The show traces the medium’s evolution from scroll traditions of rural Bengal to the portable mill-paper paintings sold to pilgrims at the Kalighat temple

Srimoyee Bagchi Published 06.12.25, 09:39 AM

Sourced by the Telegraph

The exhibition, The Babu and the Bazaar: Art from 19th and Early 20th Century Bengal (on view at The Alipore Museum), organised by DAG and curated by Aditi Nath Sarkar and Shatadeep Maitra, reconstructs an urban milieu in which class aspiration, gender politics and the contradictions of modernity collided with theatrical force. Kalighat painting, often dismissed in its time as bazaar art, emerges here not as a minor tradition but as an incisive visual commentary on a society in rapid transition.

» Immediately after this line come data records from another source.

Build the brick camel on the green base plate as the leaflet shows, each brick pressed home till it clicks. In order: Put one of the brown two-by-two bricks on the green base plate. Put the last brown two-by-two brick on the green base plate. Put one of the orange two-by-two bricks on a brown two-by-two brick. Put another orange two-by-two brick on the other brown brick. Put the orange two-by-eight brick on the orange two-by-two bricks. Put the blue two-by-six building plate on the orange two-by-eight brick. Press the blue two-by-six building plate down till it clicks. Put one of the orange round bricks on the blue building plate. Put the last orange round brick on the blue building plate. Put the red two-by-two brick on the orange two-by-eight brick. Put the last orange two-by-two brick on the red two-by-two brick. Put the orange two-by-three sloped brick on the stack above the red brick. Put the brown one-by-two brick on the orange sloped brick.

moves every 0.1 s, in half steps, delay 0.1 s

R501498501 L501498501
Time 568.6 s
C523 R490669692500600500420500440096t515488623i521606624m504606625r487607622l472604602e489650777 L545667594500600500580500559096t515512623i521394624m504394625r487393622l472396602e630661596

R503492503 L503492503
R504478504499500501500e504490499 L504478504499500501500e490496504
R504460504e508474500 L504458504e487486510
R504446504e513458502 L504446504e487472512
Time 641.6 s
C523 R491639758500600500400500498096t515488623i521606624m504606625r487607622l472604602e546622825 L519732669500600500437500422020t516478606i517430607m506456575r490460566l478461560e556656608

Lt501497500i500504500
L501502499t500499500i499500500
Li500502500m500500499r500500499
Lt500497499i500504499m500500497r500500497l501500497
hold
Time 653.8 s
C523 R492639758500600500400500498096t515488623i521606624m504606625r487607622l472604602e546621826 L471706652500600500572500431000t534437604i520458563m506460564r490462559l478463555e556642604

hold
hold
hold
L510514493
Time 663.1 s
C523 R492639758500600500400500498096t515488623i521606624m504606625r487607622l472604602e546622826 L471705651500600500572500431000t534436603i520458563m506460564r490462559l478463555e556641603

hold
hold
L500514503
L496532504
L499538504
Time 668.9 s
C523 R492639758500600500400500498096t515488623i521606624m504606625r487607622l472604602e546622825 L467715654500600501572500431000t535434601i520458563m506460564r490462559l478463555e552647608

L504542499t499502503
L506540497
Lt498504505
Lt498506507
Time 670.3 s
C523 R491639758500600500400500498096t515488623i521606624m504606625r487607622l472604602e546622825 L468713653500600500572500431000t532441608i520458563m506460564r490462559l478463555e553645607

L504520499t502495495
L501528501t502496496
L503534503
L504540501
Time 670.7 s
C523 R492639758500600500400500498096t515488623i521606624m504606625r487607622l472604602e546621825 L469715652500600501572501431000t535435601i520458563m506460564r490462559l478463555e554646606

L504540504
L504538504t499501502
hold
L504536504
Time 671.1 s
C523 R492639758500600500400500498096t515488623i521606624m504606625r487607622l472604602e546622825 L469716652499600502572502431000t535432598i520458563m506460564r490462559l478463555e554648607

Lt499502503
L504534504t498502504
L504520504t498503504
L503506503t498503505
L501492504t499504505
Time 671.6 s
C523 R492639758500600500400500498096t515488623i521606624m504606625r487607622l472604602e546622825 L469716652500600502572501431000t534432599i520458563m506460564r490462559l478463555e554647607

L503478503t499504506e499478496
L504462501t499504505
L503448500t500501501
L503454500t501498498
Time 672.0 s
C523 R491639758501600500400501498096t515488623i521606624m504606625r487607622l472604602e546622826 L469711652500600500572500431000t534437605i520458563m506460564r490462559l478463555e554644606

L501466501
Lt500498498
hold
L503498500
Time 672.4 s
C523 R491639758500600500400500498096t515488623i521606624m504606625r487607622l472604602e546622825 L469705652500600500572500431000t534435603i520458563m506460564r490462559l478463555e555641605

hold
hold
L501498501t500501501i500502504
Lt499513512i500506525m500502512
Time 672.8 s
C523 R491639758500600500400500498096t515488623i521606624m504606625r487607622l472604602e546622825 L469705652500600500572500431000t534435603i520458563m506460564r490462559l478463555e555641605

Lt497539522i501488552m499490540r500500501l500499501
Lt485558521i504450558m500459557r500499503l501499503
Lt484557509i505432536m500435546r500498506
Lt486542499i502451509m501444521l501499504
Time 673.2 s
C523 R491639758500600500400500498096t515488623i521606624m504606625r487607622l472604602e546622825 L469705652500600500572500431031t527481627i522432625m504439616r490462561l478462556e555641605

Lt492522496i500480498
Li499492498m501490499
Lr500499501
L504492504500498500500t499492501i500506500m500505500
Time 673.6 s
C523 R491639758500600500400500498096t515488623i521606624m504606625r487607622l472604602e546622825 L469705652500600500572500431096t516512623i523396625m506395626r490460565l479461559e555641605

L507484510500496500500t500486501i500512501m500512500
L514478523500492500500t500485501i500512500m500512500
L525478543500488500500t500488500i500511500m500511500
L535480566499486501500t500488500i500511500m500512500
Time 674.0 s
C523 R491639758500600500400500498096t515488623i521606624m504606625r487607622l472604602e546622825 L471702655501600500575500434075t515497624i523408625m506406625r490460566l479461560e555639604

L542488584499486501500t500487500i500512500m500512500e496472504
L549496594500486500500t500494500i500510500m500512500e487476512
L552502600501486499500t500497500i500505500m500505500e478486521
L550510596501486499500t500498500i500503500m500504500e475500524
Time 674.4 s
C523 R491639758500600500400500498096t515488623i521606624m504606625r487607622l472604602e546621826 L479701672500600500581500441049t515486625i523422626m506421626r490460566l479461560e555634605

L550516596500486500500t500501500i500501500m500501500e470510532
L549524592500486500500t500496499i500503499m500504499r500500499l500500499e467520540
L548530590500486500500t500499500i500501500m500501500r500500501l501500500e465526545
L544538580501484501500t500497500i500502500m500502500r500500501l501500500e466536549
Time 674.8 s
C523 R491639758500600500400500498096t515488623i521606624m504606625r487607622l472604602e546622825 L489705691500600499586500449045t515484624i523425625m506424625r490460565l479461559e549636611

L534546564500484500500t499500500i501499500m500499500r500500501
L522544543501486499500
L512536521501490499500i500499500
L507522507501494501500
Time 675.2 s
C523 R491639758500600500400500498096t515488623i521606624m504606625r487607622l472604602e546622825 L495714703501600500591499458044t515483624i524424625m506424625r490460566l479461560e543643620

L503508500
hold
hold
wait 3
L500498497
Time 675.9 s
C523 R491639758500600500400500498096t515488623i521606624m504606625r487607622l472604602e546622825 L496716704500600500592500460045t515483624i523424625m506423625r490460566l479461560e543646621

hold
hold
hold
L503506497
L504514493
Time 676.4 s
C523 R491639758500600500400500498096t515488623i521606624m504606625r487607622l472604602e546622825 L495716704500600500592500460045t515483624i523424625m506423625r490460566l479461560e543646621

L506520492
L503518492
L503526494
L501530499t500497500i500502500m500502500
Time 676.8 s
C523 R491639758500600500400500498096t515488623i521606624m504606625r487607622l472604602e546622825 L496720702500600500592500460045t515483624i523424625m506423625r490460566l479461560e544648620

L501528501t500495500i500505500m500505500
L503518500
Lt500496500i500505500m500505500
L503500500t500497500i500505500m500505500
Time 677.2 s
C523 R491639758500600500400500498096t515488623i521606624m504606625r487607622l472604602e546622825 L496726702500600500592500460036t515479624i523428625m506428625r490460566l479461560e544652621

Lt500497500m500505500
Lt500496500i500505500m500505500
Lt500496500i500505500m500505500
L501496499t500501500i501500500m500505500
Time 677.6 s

The show traces the medium’s evolution from scroll traditions of rural Bengal to the portable mill-paper paintings sold to pilgrims at the Kalighat temple. These works reveal a shift in economy and audience: pigments drawn from turmeric, hibiscus, conch shell and betel juice meet imported papers and, later, synthetic paints. The exhibition deftly situates these changes within Calcutta’s broader transformation into the East India Company’s “second city”, a mercantile hub where European naturalism, Indian iconography, and global trade routes converged.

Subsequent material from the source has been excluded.